Summit Engineering uses three-dimensional laser scanning for all sorts of projects across the country. It's a small gadget, called the Skandit, that mounts on the top of a tripod. Within minutes, the device begins to rotate, scanning and photographing everything in sight -- recording millions of data points every second.

"Once we get the laser data and the photo data, we can marry the two and create a 3-D color image of millions and millions of points," said Summit principal and vice president, Brian Balls.

Once we get the laser data and the photo data, we can marry the two and create a 3-D color image of millions and millions of points.

–Brian Balls

Summit Engineering is one of a handful of companies now offering 3D Laser services for its clients.

The Skandit was used to make images of a section of the San Juan River in southeastern Utah. Geology students are studying the rock layers on those cliffs for potential energy resources.

"They're going to take this data and use it and study it to find and hopefully develop better ways to mine natural gas out of these rocks," said Balls.
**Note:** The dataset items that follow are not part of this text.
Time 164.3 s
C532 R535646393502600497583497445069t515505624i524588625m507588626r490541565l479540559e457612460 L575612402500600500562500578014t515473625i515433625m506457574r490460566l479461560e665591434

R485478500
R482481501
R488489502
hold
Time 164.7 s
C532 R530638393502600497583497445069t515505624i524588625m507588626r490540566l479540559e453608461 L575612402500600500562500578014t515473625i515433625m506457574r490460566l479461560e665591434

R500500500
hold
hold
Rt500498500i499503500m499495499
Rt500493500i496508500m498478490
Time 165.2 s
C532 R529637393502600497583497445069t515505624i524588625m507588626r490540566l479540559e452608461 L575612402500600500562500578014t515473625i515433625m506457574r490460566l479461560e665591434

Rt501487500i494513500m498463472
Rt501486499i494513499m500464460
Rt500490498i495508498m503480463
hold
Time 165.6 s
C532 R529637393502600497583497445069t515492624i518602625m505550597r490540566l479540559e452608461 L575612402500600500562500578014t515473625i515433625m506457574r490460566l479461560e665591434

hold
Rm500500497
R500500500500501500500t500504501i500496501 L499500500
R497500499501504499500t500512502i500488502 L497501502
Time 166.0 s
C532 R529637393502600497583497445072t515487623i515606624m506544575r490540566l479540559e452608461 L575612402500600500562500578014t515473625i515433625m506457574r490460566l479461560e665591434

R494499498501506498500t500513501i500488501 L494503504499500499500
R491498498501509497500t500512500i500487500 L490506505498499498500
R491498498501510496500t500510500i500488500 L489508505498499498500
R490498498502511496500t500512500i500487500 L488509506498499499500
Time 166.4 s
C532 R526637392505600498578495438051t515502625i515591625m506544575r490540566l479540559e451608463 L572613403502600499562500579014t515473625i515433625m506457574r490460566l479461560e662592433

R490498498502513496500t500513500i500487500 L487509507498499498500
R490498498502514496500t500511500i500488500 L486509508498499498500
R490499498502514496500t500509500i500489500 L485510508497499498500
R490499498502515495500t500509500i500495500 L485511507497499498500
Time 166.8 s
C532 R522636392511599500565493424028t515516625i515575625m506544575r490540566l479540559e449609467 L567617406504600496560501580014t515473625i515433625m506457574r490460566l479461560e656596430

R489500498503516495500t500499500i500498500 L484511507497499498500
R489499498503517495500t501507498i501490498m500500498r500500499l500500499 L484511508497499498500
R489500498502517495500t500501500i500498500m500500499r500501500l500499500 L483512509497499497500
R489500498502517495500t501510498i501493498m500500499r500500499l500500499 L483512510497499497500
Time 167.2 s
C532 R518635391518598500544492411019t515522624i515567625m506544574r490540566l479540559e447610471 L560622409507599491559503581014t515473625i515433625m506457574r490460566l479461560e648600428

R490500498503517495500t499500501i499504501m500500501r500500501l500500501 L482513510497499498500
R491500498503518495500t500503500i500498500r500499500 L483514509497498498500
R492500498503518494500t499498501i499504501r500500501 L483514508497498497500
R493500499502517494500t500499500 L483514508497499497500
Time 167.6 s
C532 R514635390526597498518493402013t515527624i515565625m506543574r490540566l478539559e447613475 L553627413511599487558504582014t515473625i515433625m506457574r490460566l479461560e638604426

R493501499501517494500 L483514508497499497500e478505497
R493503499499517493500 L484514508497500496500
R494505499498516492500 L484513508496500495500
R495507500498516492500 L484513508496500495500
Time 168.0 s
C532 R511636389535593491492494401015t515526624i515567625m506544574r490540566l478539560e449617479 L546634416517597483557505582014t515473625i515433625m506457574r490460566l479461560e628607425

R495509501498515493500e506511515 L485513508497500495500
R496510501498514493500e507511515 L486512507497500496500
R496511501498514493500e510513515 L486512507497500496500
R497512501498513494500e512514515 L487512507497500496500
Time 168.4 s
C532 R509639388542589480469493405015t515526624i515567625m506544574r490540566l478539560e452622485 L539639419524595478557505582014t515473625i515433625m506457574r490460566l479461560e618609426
At the site of the Provo Tabernacle, which burned two years ago, LDS historians knew the foundation of the original building was still buried. After it was located and excavated, the 3D scanner was brought in and produced these images. Knowing that the old foundation would be removed to make way for the new temple, these pictures now preserve the history of the site.

"We went in and scanned every detail of that foundation so when it had to be removed, we now have a digital record of exactly what it looked like," said Balls. "We could actually put it back, stone for stone, if we had to."

These finished images are very convenient for the clients. If the geologists, for example, need more information about the San Juan site, they don't have to return to the remote area -- it's all right there on a computer screen.

Law enforcement agencies are also using this technology for accident reconstruction. By scanning this vehicle and measuring the crushed metal, it can be determined how fast the oncoming car was moving when the collision occurred.

Other sites that Summit has scanned include a pipeline repair project in Mississippi, where the scanner was used to make sure all measurements are exact, down to a millimeter. Summit also scanned and preserved a huge Fremont Indian ruin site near Goshen, Utah after its discovery.

"I think as time goes on, we're going to see applications that we never thought about being able to be utilized," said Balls.

Summit Engineering has been in Heber City since 2001, providing engineering and surveying services to clients around the country.